Finding non-randomness in time-series

Consider a set of areas. For each area you have a table of recorded crimes, in particular you have a time-stamp for when the crime was comitted. If you job is to find evidence of that there is serial criminality, in the sense that some crimes seems to be too close in time to be unrelated. The problem is that even chance would, occasionally, produce concentration of events in time. So what kind of strategy would be reasonable to find the evidence of serial criminality?

First one could note that there are different targets to aim for with the analysis. One target could be to make individual classifications of all crimes in two classes:

The problem of false positives is a major one here.

Another target could be to estimate the proportion of events in each of these two categories.

Counter to my intuition, it seem the latter is possible without doing the former, and I will try to explain the method I have developed for this analysis.

1. For each area record the total number of crimes in this area during the period. 2. Simulate a temporal distribution of crimes over days for that number of crimes and a period that long. 3. Create a data-set with all the temporal-distances from the simulation (not only the distance between two events are of importance, also the set of distances between three, four, five, ... events are of interest). 4. If n = number of events, for 1..(n-1) find the shortest temporal distance that is within the limits within which 95 per cent of the observations lay. 5. Use these threshold to classify the individual events in the area as either linked to a prior event or not (the first event in a serie is not linked, since it was independent when it took place, later events does not change that).

Now, we have done what I said would not be necessary, but this is only a temporary move and we should trust use these intermediate classifications per se.

6. Calculate the proportion linked and not linked events. 7. Substract the expected 5 per cent from this proportion. 8. The remaining proportion is what we are looking for: the proportion unexplained non-randomness.

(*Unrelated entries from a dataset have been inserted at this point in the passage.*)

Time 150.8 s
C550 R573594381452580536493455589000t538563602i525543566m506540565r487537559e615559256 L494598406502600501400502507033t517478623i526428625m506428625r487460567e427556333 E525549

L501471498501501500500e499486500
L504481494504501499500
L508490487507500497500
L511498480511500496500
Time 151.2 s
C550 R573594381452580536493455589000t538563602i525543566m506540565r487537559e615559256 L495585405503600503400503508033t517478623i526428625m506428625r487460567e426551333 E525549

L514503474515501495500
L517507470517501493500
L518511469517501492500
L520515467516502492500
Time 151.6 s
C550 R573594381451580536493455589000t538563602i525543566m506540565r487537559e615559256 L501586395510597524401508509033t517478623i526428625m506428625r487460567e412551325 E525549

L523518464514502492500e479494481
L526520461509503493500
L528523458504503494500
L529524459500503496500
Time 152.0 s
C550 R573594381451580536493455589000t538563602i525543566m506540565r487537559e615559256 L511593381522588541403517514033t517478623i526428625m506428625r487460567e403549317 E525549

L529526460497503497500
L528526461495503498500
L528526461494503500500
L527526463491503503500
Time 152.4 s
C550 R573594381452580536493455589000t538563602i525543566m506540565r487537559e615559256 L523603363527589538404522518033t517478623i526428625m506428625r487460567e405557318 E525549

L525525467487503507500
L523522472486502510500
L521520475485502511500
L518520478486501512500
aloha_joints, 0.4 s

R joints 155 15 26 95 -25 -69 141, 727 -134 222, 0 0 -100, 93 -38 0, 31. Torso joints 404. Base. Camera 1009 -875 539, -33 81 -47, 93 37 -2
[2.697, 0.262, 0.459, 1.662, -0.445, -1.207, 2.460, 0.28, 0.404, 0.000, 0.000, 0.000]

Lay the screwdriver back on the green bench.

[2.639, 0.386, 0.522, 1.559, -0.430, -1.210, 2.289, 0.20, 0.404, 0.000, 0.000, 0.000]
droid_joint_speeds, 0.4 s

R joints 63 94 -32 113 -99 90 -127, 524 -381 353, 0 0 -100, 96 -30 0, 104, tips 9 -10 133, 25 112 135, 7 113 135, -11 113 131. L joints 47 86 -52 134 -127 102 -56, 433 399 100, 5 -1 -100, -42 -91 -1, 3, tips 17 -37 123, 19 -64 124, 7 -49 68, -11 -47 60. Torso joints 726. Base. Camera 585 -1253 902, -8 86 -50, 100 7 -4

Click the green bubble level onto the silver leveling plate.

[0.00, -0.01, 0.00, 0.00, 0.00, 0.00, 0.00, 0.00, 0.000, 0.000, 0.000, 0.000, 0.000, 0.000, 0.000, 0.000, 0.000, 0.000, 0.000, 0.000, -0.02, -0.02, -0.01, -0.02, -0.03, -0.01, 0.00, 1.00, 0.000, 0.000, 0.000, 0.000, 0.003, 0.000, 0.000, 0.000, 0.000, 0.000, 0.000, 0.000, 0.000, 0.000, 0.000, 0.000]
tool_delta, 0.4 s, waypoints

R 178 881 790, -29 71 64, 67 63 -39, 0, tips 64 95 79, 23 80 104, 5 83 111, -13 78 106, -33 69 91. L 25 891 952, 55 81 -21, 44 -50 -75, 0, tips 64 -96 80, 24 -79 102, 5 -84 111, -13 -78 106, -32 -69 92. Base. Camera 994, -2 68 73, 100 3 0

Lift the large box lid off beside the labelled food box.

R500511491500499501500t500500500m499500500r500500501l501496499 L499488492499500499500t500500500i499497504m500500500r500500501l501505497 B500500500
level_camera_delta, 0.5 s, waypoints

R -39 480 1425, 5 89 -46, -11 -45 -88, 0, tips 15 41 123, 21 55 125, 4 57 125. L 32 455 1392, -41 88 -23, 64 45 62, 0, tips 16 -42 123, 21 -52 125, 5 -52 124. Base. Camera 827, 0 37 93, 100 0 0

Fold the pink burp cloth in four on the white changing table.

If we want individual classification, what can be done to solve the problem of false positives?

For each time-serie (distance between two or more points), record its p-value. (if all areas had had the same number of crimes this would not be necessary, but when the do not, the raw temporal-distances in them are not comparable with raw temporal-distances in other areas).

Plot the cumulative frequency of the sorted observed p-values and the sorted simulated p-values (normalised, to control for the number of areas, since the simulations will have many more areas than the observed data set).

Distances (time-series) that have a significantly higher derivative value than the corresponding value at the simulated curve are linked.

Does the process over-estime the proportion by counting all distances that a single event are part of? No, the not-linked events are also counted more than once.